Configuration
Some common configurations can be set in these three places:
- Application instance configuration (global)
- Advanced configuration (partial)
- Detailed target configuration (separate)
priority
The priority is: Detailed target configuration > Advanced configuration > Application instance configuration
Take maxRetry retry times as an example:
import { createCrawl } from 'x-crawl'
//Application instance configuration
const crawlApp = createCrawl({ maxRetry: 3 })
//Advanced configuration
crawlApp
.crawlPage({
targets: [
'https://www.example.com/page-1',
'https://www.example.com/page-2',
// Detailed target configuration
{ url: 'https://www.example.com/page-3', maxRetry: 8 },
'https://www.example.com/page-4'
],
maxRetry: 6
})
.then((res) => {})
crawlApp.crawlPage('https://www.example.com/page-5').then((res) => {})
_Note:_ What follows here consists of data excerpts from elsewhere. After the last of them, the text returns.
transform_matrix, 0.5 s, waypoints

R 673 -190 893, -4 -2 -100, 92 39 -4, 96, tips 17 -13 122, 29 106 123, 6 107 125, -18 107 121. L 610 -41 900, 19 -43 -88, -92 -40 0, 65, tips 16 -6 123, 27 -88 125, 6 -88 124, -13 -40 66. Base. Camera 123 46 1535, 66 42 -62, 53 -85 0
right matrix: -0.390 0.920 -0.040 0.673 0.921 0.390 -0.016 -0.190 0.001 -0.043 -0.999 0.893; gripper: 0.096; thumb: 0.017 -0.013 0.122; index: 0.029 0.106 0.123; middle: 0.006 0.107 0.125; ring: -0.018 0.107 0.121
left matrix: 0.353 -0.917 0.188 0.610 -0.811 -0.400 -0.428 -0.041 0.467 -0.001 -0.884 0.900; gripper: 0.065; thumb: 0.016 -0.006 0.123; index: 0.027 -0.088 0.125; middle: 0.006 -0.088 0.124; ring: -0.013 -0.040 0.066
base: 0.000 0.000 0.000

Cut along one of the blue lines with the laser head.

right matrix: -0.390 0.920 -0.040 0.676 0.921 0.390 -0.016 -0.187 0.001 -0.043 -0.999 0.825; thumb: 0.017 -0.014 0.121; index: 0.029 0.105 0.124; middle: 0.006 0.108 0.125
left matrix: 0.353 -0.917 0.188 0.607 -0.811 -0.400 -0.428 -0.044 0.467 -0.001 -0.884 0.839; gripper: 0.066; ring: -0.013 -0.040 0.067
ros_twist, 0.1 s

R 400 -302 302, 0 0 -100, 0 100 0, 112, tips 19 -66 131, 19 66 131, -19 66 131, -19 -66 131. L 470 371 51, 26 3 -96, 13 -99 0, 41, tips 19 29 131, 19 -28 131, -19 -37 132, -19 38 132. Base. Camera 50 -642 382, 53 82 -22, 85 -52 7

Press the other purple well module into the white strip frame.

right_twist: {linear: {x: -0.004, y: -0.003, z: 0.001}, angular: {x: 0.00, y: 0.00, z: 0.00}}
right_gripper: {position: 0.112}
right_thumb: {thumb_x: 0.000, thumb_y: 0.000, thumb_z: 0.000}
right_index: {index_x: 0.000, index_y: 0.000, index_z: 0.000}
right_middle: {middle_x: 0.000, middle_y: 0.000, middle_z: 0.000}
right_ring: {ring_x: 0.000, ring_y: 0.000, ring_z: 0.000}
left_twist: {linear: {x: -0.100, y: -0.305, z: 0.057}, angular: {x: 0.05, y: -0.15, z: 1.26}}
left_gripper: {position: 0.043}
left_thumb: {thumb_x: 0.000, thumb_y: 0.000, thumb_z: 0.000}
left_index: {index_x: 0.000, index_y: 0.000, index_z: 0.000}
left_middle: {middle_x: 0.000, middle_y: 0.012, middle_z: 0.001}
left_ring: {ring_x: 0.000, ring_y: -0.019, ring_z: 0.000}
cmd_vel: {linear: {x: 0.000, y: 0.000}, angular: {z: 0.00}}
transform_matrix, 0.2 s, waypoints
In the above example, Number of retries are set in Application Instance Configuration, Advanced Configuration and Detailed Target Configuration, and page3 will use its own number of retries. (8 times), page1, page2 and page4 will use the number of retries configured in the advanced configuration (6 times), and page5 will use the number of retries configured by the application instance (3 times).
Cancel reuse configuration options
You can use null to cancel the upper-level configuration.
Take maxRetry retry times as an example:
import { createCrawl } from 'x-crawl'
const crawlApp = createCrawl({ maxRetry: 3 })
crawlApp
.crawlPage({
url: 'https://www.example.com/page-1',
maxRetry: null
})
.then((res) => {})
crawlApp.crawlPage('https://www.example.com/page-2').then((res) => {})
crawlApp
.crawlPage({
targets: [
'https://www.example.com/page-3',
'https://www.example.com/page-4'
],
maxRetry: null
})
.then((res) => {})
In the above example, page-1, page3, and page4 have all canceled retries, and page2 has 3 retries.